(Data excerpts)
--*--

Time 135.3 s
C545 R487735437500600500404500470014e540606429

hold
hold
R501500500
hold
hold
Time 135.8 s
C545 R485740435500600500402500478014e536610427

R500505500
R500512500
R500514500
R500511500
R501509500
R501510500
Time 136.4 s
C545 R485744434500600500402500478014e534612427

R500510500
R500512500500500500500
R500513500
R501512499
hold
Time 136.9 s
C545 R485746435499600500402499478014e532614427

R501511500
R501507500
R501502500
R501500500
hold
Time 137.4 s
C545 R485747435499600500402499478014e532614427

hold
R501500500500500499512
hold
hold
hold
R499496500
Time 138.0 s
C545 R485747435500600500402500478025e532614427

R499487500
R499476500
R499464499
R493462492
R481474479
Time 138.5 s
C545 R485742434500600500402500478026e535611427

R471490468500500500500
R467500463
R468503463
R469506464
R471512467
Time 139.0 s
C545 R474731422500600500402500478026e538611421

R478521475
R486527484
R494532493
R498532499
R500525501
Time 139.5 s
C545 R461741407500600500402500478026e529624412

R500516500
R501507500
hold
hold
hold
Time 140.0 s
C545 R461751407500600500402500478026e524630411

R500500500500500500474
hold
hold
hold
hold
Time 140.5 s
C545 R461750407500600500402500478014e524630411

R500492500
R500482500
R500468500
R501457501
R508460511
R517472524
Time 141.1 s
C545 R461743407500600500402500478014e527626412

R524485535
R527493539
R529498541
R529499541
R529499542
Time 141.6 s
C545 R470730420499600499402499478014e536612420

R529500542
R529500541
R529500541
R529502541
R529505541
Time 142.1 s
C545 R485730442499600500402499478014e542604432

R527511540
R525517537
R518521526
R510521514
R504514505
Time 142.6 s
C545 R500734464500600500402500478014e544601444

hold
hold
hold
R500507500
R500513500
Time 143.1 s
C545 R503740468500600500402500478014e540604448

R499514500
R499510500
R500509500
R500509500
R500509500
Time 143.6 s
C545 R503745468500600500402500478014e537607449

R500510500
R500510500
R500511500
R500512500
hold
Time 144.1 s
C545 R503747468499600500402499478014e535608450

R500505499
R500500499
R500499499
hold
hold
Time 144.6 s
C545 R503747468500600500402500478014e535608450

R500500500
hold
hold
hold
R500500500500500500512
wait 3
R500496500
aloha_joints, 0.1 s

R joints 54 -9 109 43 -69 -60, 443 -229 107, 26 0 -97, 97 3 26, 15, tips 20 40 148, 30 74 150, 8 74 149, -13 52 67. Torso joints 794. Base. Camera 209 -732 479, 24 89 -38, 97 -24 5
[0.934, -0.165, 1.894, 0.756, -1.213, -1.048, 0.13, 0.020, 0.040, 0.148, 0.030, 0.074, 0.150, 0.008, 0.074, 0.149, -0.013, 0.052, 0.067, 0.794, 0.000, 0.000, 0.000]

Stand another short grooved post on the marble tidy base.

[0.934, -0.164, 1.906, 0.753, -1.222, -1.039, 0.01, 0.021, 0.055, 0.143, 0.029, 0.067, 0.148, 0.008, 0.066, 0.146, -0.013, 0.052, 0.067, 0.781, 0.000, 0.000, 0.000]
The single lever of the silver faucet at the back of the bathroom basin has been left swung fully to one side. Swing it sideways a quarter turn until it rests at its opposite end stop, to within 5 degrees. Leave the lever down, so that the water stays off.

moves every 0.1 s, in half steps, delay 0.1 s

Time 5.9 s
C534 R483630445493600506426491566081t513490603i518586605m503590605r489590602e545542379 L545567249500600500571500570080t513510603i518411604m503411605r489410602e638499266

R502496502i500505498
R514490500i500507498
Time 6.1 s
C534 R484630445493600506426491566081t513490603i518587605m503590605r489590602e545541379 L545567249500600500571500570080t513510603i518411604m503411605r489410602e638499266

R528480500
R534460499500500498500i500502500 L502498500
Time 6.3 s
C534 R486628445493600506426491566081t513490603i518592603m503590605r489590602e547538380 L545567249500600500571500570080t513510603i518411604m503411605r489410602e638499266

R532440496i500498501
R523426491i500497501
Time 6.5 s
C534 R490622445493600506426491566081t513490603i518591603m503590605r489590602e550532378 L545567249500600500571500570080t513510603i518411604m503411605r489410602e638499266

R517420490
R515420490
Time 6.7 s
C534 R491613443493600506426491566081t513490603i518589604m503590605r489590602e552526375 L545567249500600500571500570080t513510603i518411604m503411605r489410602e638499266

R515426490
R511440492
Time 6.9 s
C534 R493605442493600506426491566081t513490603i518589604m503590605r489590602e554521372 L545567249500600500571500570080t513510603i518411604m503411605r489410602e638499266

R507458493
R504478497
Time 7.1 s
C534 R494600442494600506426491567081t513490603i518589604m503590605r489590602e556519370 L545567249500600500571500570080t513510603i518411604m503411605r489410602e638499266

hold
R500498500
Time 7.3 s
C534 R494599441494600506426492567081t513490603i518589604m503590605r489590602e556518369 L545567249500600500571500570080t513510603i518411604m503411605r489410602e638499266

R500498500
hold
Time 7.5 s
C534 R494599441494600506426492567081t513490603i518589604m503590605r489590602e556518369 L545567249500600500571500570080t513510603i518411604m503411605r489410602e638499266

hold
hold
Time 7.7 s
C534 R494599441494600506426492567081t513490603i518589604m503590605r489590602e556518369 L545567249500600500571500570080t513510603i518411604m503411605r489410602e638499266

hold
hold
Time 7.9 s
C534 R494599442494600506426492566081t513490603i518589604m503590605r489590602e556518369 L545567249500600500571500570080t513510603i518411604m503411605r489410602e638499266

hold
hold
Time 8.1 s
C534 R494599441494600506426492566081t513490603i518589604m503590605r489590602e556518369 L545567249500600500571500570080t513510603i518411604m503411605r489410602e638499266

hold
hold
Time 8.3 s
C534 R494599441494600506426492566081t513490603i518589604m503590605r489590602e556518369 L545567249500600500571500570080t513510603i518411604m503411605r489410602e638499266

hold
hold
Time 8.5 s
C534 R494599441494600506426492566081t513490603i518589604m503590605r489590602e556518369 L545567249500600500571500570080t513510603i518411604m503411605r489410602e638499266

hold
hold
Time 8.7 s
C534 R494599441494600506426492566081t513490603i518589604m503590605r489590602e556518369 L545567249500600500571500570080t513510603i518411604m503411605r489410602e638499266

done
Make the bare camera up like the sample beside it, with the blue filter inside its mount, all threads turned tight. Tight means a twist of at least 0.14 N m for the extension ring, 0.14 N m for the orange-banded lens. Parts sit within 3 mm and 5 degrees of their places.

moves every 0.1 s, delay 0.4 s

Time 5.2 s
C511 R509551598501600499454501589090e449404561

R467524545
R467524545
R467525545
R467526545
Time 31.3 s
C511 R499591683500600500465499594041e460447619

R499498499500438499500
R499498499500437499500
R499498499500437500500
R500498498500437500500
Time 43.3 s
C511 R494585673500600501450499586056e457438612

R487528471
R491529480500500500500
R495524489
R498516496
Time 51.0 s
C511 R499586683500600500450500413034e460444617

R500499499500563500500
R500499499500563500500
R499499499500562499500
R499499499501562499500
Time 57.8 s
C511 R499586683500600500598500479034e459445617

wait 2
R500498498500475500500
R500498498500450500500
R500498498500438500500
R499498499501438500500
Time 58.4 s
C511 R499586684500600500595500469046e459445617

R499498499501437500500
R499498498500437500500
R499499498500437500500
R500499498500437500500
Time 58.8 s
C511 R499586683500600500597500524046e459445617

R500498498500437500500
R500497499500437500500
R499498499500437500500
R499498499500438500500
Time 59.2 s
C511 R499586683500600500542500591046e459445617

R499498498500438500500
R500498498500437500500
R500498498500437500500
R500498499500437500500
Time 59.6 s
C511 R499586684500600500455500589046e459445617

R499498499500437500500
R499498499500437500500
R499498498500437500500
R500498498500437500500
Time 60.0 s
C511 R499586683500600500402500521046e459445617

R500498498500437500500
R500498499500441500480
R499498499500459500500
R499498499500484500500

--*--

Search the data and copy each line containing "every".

moves every 0.1 s, in half steps, delay 0.1 s
moves every 0.1 s, delay 0.4 s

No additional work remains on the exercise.